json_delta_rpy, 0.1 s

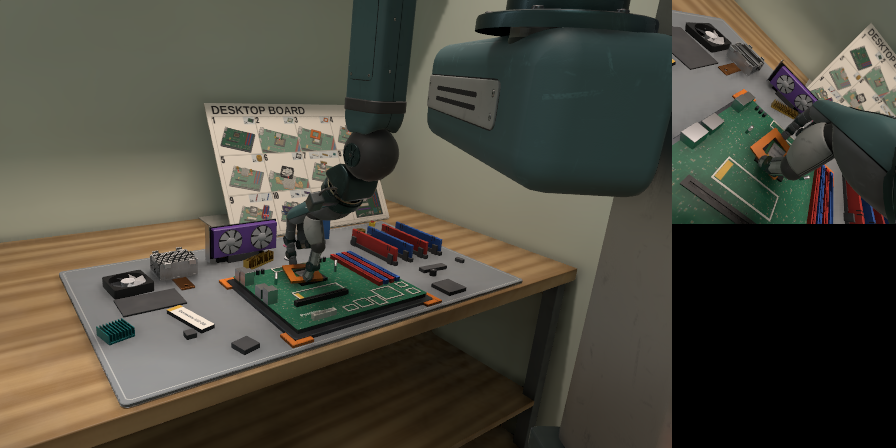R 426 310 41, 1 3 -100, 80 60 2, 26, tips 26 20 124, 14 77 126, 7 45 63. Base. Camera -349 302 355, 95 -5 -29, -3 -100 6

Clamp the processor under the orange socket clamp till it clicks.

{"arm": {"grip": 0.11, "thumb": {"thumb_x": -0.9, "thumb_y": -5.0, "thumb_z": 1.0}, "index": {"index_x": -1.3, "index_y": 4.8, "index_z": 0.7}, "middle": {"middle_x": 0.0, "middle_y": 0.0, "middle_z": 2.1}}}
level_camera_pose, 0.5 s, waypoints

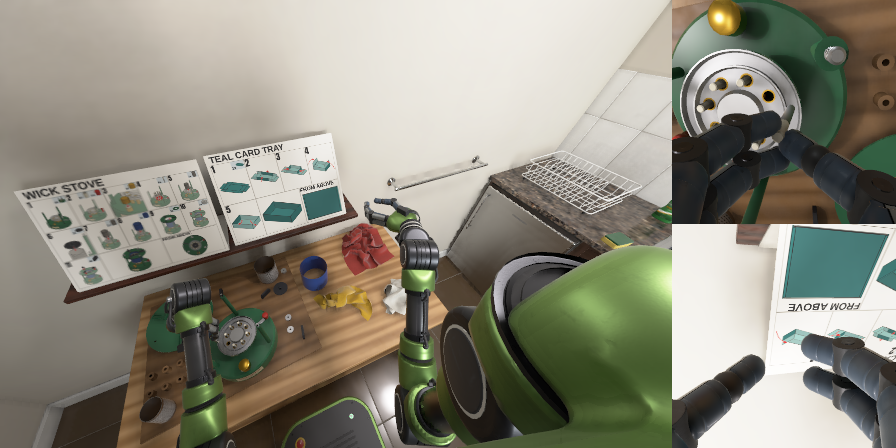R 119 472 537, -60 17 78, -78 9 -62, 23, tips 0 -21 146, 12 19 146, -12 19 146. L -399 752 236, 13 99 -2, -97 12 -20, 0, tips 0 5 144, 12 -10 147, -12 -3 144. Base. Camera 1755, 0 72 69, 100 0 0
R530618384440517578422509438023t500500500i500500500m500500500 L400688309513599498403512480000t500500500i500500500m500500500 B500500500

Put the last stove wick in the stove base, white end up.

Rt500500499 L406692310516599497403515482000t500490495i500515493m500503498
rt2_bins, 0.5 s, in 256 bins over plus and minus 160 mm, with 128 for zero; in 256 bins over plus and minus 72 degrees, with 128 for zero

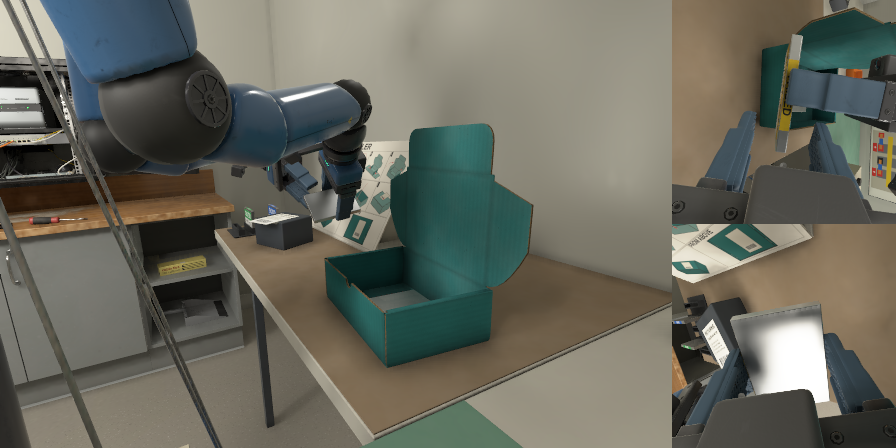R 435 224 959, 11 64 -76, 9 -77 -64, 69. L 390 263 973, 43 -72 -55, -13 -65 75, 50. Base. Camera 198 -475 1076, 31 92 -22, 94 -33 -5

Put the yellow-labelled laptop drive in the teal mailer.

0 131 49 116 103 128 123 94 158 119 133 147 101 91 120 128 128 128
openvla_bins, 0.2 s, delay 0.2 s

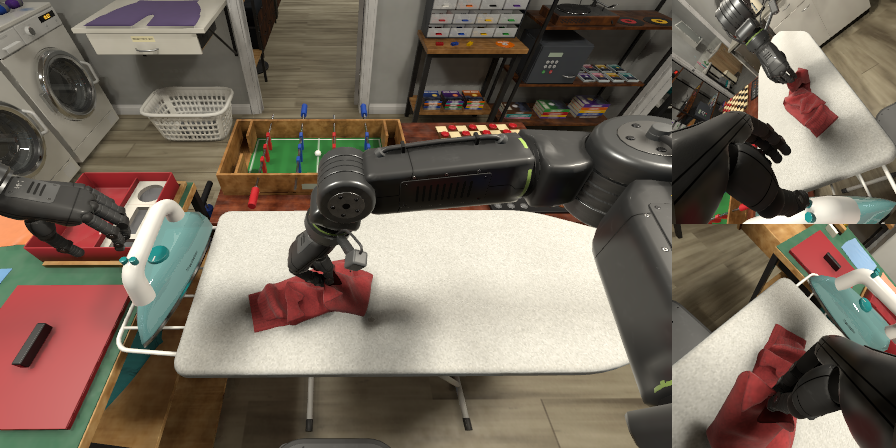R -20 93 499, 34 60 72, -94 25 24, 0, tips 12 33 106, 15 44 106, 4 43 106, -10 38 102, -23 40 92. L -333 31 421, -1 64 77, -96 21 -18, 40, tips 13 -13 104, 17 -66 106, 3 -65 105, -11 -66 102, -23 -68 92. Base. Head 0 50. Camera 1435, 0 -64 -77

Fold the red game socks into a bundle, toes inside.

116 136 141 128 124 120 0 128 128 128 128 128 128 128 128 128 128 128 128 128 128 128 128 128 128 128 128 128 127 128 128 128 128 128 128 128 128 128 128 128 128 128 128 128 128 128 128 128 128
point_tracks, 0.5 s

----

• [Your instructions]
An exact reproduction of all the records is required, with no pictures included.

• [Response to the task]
json_delta_rpy, 0.1 s

R 426 310 41, 1 3 -100, 80 60 2, 26, tips 26 20 124, 14 77 126, 7 45 63. Base. Camera -349 302 355, 95 -5 -29, -3 -100 6

Clamp the processor under the orange socket clamp till it clicks.

{"arm": {"grip": 0.11, "thumb": {"thumb_x": -0.9, "thumb_y": -5.0, "thumb_z": 1.0}, "index": {"index_x": -1.3, "index_y": 4.8, "index_z": 0.7}, "middle": {"middle_x": 0.0, "middle_y": 0.0, "middle_z": 2.1}}}
level_camera_pose, 0.5 s, waypoints

R 119 472 537, -60 17 78, -78 9 -62, 23, tips 0 -21 146, 12 19 146, -12 19 146. L -399 752 236, 13 99 -2, -97 12 -20, 0, tips 0 5 144, 12 -10 147, -12 -3 144. Base. Camera 1755, 0 72 69, 100 0 0
R530618384440517578422509438023t500500500i500500500m500500500 L400688309513599498403512480000t500500500i500500500m500500500 B500500500

Put the last stove wick in the stove base, white end up.

Rt500500499 L406692310516599497403515482000t500490495i500515493m500503498
rt2_bins, 0.5 s, in 256 bins over plus and minus 160 mm, with 128 for zero; in 256 bins over plus and minus 72 degrees, with 128 for zero

R 435 224 959, 11 64 -76, 9 -77 -64, 69. L 390 263 973, 43 -72 -55, -13 -65 75, 50. Base. Camera 198 -475 1076, 31 92 -22, 94 -33 -5

Put the yellow-labelled laptop drive in the teal mailer.

0 131 49 116 103 128 123 94 158 119 133 147 101 91 120 128 128 128
openvla_bins, 0.2 s, delay 0.2 s

R -20 93 499, 34 60 72, -94 25 24, 0, tips 12 33 106, 15 44 106, 4 43 106, -10 38 102, -23 40 92. L -333 31 421, -1 64 77, -96 21 -18, 40, tips 13 -13 104, 17 -66 106, 3 -65 105, -11 -66 102, -23 -68 92. Base. Head 0 50. Camera 1435, 0 -64 -77

Fold the red game socks into a bundle, toes inside.

116 136 141 128 124 120 0 128 128 128 128 128 128 128 128 128 128 128 128 128 128 128 128 128 128 128 128 128 127 128 128 128 128 128 128 128 128 128 128 128 128 128 128 128 128 128 128 128 128
point_tracks, 0.5 s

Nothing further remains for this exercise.